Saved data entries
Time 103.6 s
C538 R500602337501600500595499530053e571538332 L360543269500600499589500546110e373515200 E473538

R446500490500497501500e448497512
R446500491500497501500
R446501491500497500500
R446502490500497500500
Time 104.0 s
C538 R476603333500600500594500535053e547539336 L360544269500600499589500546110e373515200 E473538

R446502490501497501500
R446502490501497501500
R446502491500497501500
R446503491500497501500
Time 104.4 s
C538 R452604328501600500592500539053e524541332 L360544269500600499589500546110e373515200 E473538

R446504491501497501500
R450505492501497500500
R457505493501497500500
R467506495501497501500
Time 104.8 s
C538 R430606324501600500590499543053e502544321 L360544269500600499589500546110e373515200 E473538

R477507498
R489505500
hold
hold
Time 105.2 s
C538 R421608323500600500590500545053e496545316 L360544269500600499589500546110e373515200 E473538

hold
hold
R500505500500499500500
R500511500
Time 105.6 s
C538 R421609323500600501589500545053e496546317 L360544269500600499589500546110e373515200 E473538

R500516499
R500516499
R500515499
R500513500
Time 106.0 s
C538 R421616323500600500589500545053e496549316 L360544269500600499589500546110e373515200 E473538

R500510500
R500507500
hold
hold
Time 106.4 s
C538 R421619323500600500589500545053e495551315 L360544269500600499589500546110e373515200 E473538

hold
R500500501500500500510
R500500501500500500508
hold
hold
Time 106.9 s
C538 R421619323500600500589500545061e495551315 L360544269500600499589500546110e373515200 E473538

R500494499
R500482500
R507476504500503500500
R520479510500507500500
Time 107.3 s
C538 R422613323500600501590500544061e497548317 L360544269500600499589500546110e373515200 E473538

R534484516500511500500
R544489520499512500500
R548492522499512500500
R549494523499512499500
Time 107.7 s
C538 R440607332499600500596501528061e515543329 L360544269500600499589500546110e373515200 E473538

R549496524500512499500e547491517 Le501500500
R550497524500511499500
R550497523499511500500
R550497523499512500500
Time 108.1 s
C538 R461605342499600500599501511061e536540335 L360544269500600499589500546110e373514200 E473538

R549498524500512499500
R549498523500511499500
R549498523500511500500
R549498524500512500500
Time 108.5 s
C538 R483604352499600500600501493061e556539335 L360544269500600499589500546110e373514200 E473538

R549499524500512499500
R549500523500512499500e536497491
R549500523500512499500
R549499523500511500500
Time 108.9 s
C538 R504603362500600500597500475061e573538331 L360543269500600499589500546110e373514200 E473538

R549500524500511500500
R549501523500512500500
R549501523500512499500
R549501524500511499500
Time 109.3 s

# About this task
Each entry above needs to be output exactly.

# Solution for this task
Time 103.6 s
C538 R500602337501600500595499530053e571538332 L360543269500600499589500546110e373515200 E473538

R446500490500497501500e448497512
R446500491500497501500
R446501491500497500500
R446502490500497500500
Time 104.0 s
C538 R476603333500600500594500535053e547539336 L360544269500600499589500546110e373515200 E473538

R446502490501497501500
R446502490501497501500
R446502491500497501500
R446503491500497501500
Time 104.4 s
C538 R452604328501600500592500539053e524541332 L360544269500600499589500546110e373515200 E473538

R446504491501497501500
R450505492501497500500
R457505493501497500500
R467506495501497501500
Time 104.8 s
C538 R430606324501600500590499543053e502544321 L360544269500600499589500546110e373515200 E473538

R477507498
R489505500
hold
hold
Time 105.2 s
C538 R421608323500600500590500545053e496545316 L360544269500600499589500546110e373515200 E473538

hold
hold
R500505500500499500500
R500511500
Time 105.6 s
C538 R421609323500600501589500545053e496546317 L360544269500600499589500546110e373515200 E473538

R500516499
R500516499
R500515499
R500513500
Time 106.0 s
C538 R421616323500600500589500545053e496549316 L360544269500600499589500546110e373515200 E473538

R500510500
R500507500
hold
hold
Time 106.4 s
C538 R421619323500600500589500545053e495551315 L360544269500600499589500546110e373515200 E473538

hold
R500500501500500500510
R500500501500500500508
hold
hold
Time 106.9 s
C538 R421619323500600500589500545061e495551315 L360544269500600499589500546110e373515200 E473538

R500494499
R500482500
R507476504500503500500
R520479510500507500500
Time 107.3 s
C538 R422613323500600501590500544061e497548317 L360544269500600499589500546110e373515200 E473538

R534484516500511500500
R544489520499512500500
R548492522499512500500
R549494523499512499500
Time 107.7 s
C538 R440607332499600500596501528061e515543329 L360544269500600499589500546110e373515200 E473538

R549496524500512499500e547491517 Le501500500
R550497524500511499500
R550497523499511500500
R550497523499512500500
Time 108.1 s
C538 R461605342499600500599501511061e536540335 L360544269500600499589500546110e373514200 E473538

R549498524500512499500
R549498523500511499500
R549498523500511500500
R549498524500512500500
Time 108.5 s
C538 R483604352499600500600501493061e556539335 L360544269500600499589500546110e373514200 E473538

R549499524500512499500
R549500523500512499500e536497491
R549500523500512499500
R549499523500511500500
Time 108.9 s
C538 R504603362500600500597500475061e573538331 L360543269500600499589500546110e373514200 E473538

R549500524500511500500
R549501523500512500500
R549501523500512499500
R549501524500511499500
Time 109.3 s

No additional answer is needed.